David -
The 9 million you refer to is the 2.5 million investment...plus the 6.5 million purchase of e-support (which includes touchstone software/unicore biz).
This is already calculated in the estimation of NAV (as indicated below)
From Page 4 of Razo Report: Public Companies --------------- EBLD - 100,000 Warrants - Exercise Price for TSSW = $1.00 Price at Report = $4.50 Market Value = $450,000
IPO Candidates: --------------- Partsbase.com - $650,000 Investment - Cost Basis = $2.50 Estimated IPO $14.00 - Estimated Value - $2,912,000
SupplyAccess.com - $510,000 Investment - Cost Basis = $1.50 Estimated IPO $20.00 - Estimated Value - $5,440,000
Total IPO Candidates = $8,352,000
Estimated Cash And Equivalents = $3,100,000
Summary From Only Ecommerce Investments --------------------------------------- Est Cash & Equivalents: $3,100,000 Total Public Company: $ 450,000 IPOs - Only 2 - $8,352,000
Total = $11,982,000 Shares Outstanding = 11,340,000 Estimated Net Asset Value Per Share Before Sale = $1.06 Valuation Method for other companies = 5 Times NAV
5 * $1.06 = $5.28
NOW ADD ADDITIONAL CASH ( $6.5 Million ) and $2.5 Million from investment = $9.0 Million *********************************************************
Total $11,982,000 + $9.0 Million = 20,980,000 $20,980,000 / 11,340,000 = $1.85 per share NAV
You are also overlooking that the 2.5 million investment does not come without a cost....most likely dilution to current shareholders...as they will be receiving additional preferred shares, thereby increasing the total number of shares outstanding.

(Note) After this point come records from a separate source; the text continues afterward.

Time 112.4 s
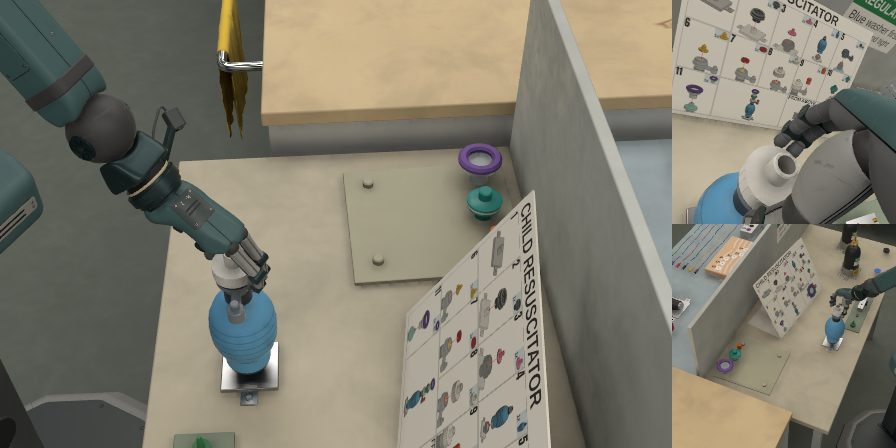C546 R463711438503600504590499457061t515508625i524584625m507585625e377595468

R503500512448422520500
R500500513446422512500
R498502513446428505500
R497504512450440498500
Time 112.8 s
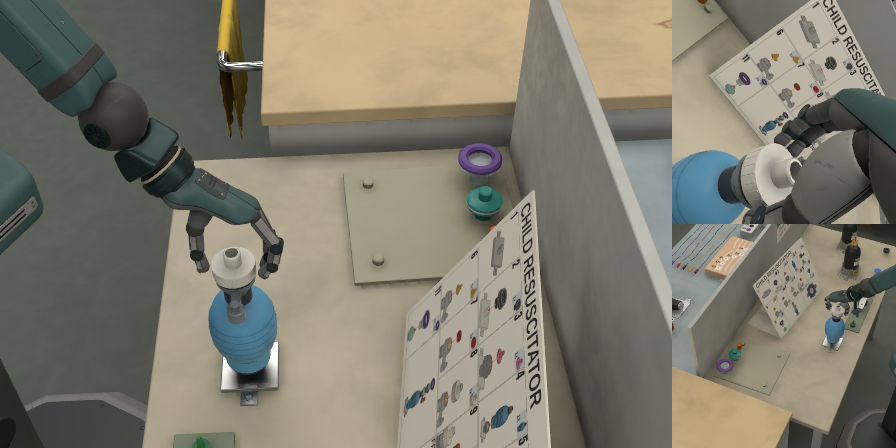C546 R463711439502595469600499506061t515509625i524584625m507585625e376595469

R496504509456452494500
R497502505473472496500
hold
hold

So if they received 2 million (you can be sure they didnt pay market price)preferred shares for their investment...then the outstanding increases to 13.34 million/divided into 21 million NAV = $1.65 per share NAV.

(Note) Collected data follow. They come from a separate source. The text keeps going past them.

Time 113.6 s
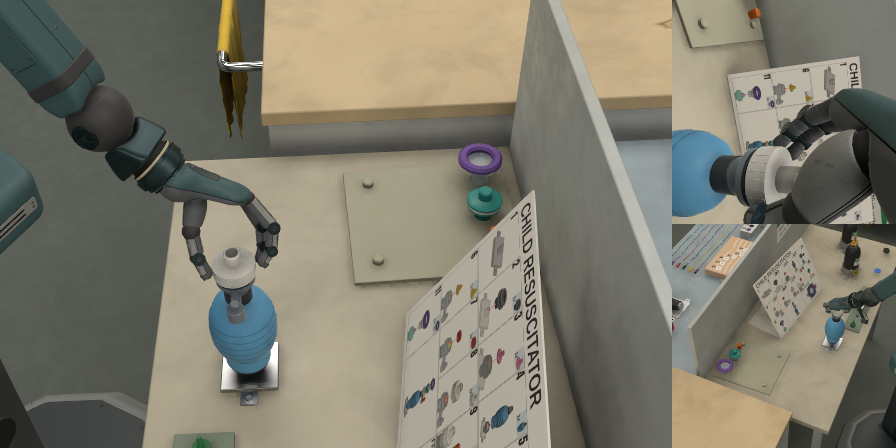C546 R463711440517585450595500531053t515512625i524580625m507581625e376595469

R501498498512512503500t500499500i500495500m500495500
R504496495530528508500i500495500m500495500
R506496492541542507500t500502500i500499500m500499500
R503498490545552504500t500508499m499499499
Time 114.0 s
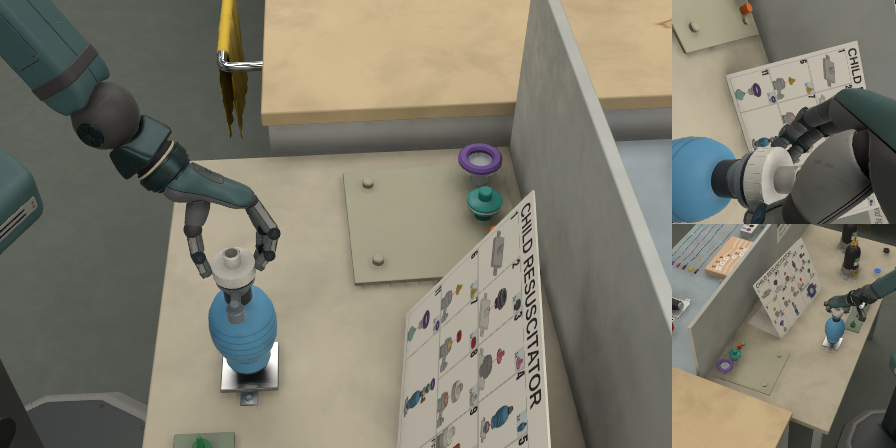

Either way...current market price is significantly above these #'s.
Lets also not forget that TCG is not anywhere close to being a market leader in the incubator sector. They barely have the funds to even play in this field...and even then only with tiny .com startups (the fact that they invested in a .com that isnt even listed on nasdaq should raise some concerns). TCG has no room for error...and the internet startup game is by its nature a bit of a calculated gambling game. The appetite for IPO's cannot maintain its feverish pace over the long term.....and TCG is dependent on this appetite sustaining. At the end of '99...analysts said (from bloomberg article I believe) that the first warning signs for IPO market will be when you start to see some IPO's start to trade down from their offering price. Whether this analyst was correct or not..only time will tell.

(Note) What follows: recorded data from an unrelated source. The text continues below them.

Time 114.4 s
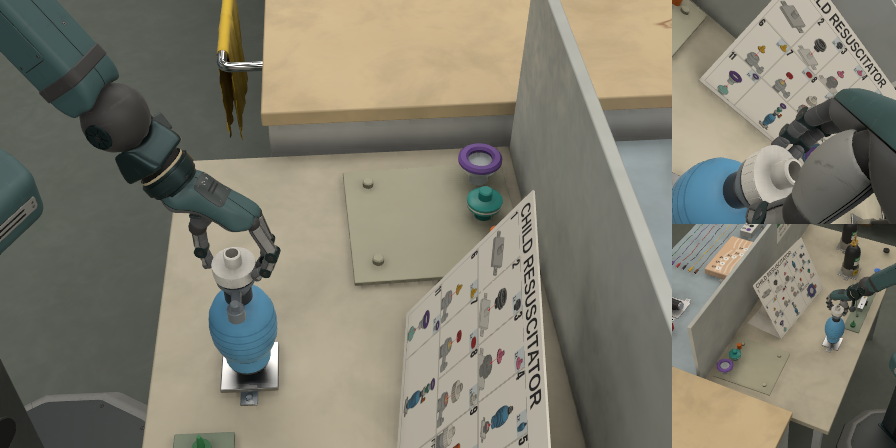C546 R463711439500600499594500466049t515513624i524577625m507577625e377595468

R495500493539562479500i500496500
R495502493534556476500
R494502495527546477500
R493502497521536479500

$1.85 per share NAV is VERY generous imo...as this assumes that the IPO holdings do not lose any value over the lockup period. If I were a bettin man knowing what I know about most .com ipo performances in the year following their debut....I wouldn't bet in favor of price appreciation. (which certainly isnt to say that it wont happen...but its more more of a flip of the coin than a bankable expectation imo)
An investor in this field must not ignore ALL of the risks associated with an incubator business model: You are assuming that every investment is a successful one...this is not a practical expectation. Anyone familiar with the venture capital biz can testify that the internet startup landscape is littered with failed companies that were successful in the initial investment round(s)...but failed to ever make it to an IPO, and/or failed to make it as a viable business.